Filtering

More noms!
More noms!
Photo: Holly Vickery

Comparing data

One of the most common tasks is to compare data. Examples:

  • Sales of the same product in different regions.
  • Product return rates, for older customers, versus younger customers.
  • Math grades for students who took an extra prep course, and those who didn't.
  • Number of Twitter followers, for goats who can code, versus those who can't.

To do it, you add a few new variables, some Ifs, and a little other stuff. There's no new VBA statements, or new concepts.

Another strange example

Let's say we have some data about cows.

Cows

No, just kidding, it's about goats again.

Goat

I should hope so!

The data is about goats' social media activity. The fields are:

  • Goat name
  • Twitter followers
  • Tweets in the last 30 days
  • Can the goat write code? Yes or no.
  • Age (months)

Here they are in a worksheet:

Social media data

There might be errors in the data, though. So let's start out by validating the data, only processing the data that's valid.

Validation

We'll validate the same way as before, using the flag pattern. Like this.

  • Make a Range
  • For each row
  •     Data ok = yes
  •     Get data for row
  •     If first field data is bad:
  •         Data ok = no
  •     If second field data is bad:
  •         Data ok = no
  •     ...
  •     If last field data is bad:
  •         Data ok = no
  •     If data ok = yes:
  •         Process the row
  • Next
Ethan
Ethan

You know, now that we've seen this a few times, it's not as hard as I thought.

Right! No topic is easy or hard in itself. Driving, caring for goats, programming... It's not that it seems easier, it is easier when you know what you're doing.

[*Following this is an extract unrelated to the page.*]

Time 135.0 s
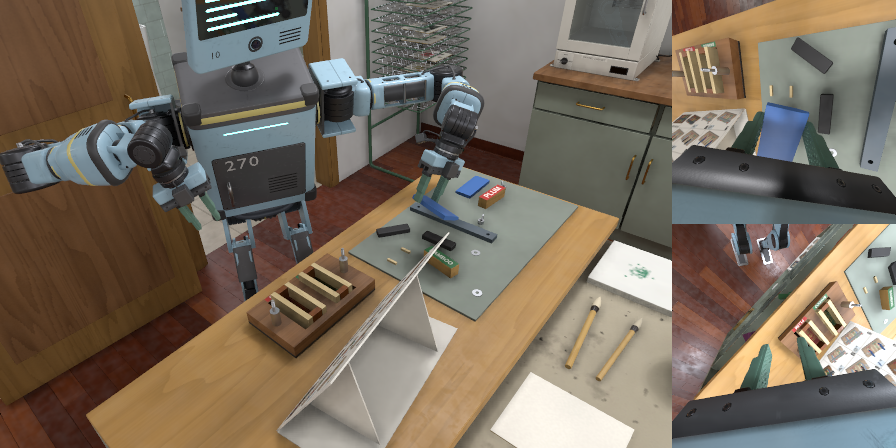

That's how you tell you're learning. Think back to what you could do at the beginning of this course, and what you can do now.

Ray
Ray

Big change.

Aye. And don't forget. These skills can get you...

Benjamins

OK, back to the example. Goats' social media activity

Here's the VBA for creating a Range, reading each record, and validating it. Everything but the processing. Please go through it.

  1.   'Set up the Range object.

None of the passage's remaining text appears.